In her latest thriller, “What We Did,” best-selling British author Christobel Kent seizes the old rule of Chekhov’s gun and runs with it. As every aspiring playwright knows, Chekhov famously opined that: “If in Act One you have a pistol hanging on the wall, then it must fire in the last act.” That’s too sluggish a suspense timeline for Kent.
In Chapter 3 of “What We Did,” Kent’s heroine, Bridget Webster, stows a heavy log on a rickety storage room shelf of the dress shop she owns. (The log was the centerpiece of an autumnal window display.) We readers — who think we know our Chekhov — smugly settle in, anticipating a long wait for the climactic ending when that sinister log will come tumbling down. But Kent speedily dispenses with this mossy deus ex machina: A few scant chapters later, that log rolls off the shelf to bash its deserving victim. Kent wants to school her readers in the same lesson her main characters here must learn: Namely, the deadliest dangers don’t announce their presence so boldly; instead, they’re lurking in plain sight, beneath cultured voices and friendly computer texts.

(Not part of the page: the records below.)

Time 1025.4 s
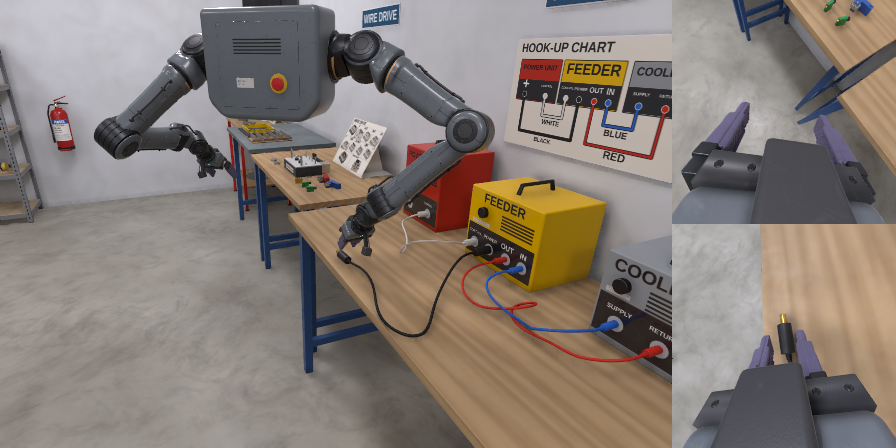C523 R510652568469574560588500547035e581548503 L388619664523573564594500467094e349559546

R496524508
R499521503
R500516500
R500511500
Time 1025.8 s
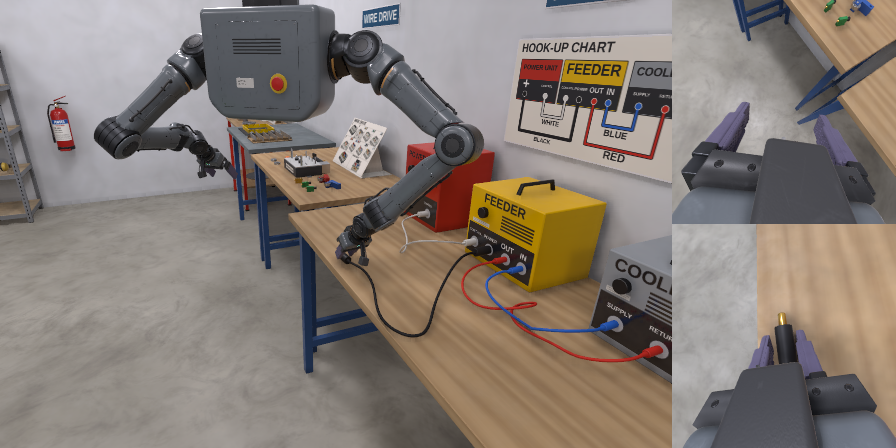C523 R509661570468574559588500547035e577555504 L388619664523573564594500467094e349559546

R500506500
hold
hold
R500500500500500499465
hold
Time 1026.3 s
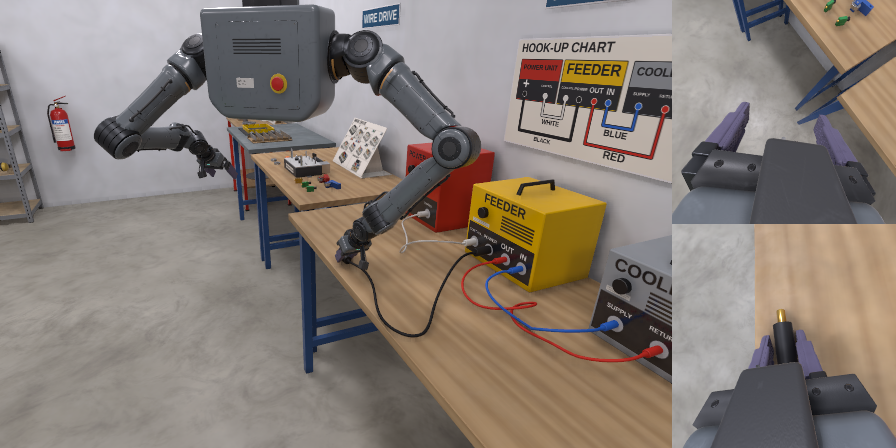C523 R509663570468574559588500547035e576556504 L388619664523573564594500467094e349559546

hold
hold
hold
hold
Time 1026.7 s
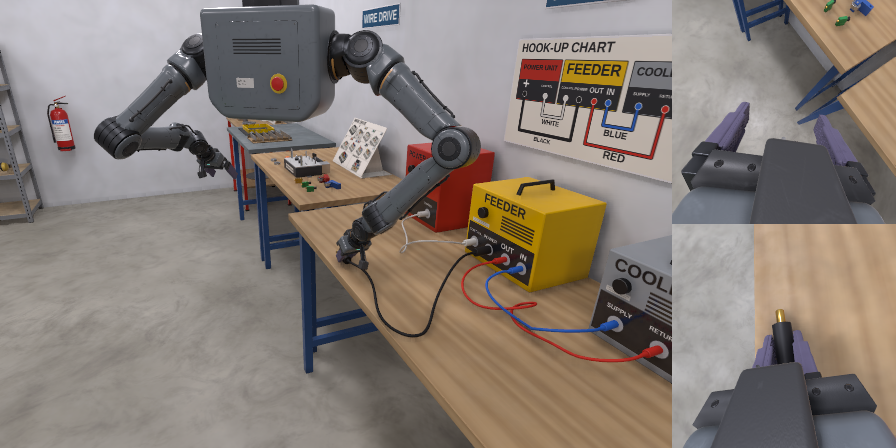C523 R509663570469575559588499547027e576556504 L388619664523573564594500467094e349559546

Like many a heroine of the classic woman-in-trouble tale, Bridget has a secret that gnaws at her. Many years ago, when she was a teenager, she was repeatedly sexually abused by her music teacher, a monster named Anthony Carmichael. Ashamed and scared, Bridget hid the abuse from her widowed mother; subsequently, she struggled with anorexia and depression. Now middle-aged, Bridget is married to Matt (an IT technician at a nearby undistinguished university) and is mother to their teenage son, Finn. She also owns that aforementioned sedate dress shop in a historic section of the English town they live in. Life is happy enough, especially because, as Bridget reflects:
“Matt had never asked. It was why they were happy. Never asked why there were things she couldn’t do, or listen to, or eat; he treated her like she was normal, and in turn she did the same for him. Mr. and Mrs. Normal: she knew it was why plenty of her customers came in, they could be sure there’d be no hysterics, no loud music, no clothes with bits flapping or unexpected holes. There’d be the magazine perfectly centered on the mirrored cube, and the bright soft colors.”
Readers learn about Bridget’s past in carefully scattered flashbacks because in the opening scene of this novel, the unthinkable happens. One dark November afternoon when the dress shop is empty, the door opens and a man and a pretty young girl (perhaps his granddaughter?) enter. The girl tells Bridget she’s looking for a special dress for her music recital. Somewhat creepily, she’s accompanied by her teacher, none other than an aged Anthony Carmichael. It turns out he’s been appointed a visiting fellow in the music department of the same university where Matt works.
Now that he’s found Bridget (it’s ambiguous whether that first encounter was by design or happenstance), Carmichael begins stalking her, driving by the Webster home and returning to the dress shop when it’s empty to corner her. That’s when Bridget, no longer a terrified teenager, finishes what fate (and a shaky storage shelf) began and goes all Paul Bunyan on Carmichael, wielding that heavy fallen log as a weapon.
This violent reckoning takes place in the opening chapters of “What We Did.” The focus of this engrossing psychological thriller is on the aftermath, in which Bridget desperately tries to put the lid back on her old quiet life (and dispose of Carmichael’s cumbersome corpse in an era of ubiquitous CCTV cameras), all the while selling fancy frocks, whipping up family dinners, and fending off a dogged female investigative reporter who’s harbored suspicions about Carmichael for years.
“What We Did” can be thought of as an atmospheric tale of macabre multitasking. Kent serves up a twisting and complex plot, but the novel’s chief appeal lies in the tense character of Bridget, who learns that a life lived under the radar can’t protect her from the creepy-crawly things that live there, too.
Maureen Corrigan, who is the book critic for the NPR program “Fresh Air,” teaches literature at Georgetown University.